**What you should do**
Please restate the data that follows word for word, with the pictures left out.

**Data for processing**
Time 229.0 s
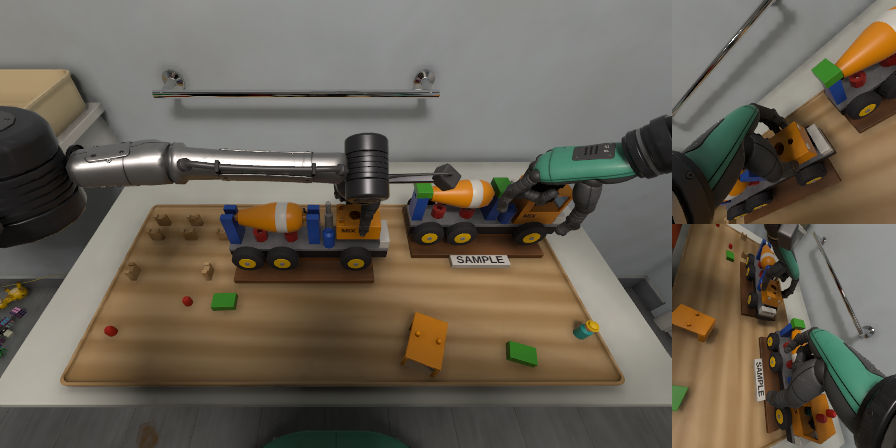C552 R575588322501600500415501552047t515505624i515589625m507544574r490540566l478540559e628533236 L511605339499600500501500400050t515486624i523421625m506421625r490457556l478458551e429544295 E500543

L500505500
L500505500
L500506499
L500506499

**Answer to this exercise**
Time 229.0 s
C552 R575588322501600500415501552047t515505624i515589625m507544574r490540566l478540559e628533236 L511605339499600500501500400050t515486624i523421625m506421625r490457556l478458551e429544295 E500543

L500505500
L500505500
L500506499
L500506499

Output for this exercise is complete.